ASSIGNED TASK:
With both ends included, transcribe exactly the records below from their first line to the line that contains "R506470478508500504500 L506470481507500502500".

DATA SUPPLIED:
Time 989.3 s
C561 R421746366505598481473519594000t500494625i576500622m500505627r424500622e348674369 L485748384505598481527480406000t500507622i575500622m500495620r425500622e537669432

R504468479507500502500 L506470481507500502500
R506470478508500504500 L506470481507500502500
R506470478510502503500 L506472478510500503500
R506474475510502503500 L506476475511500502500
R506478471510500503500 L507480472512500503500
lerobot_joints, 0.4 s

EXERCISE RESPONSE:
Time 989.3 s
C561 R421746366505598481473519594000t500494625i576500622m500505627r424500622e348674369 L485748384505598481527480406000t500507622i575500622m500495620r425500622e537669432

R504468479507500502500 L506470481507500502500
R506470478508500504500 L506470481507500502500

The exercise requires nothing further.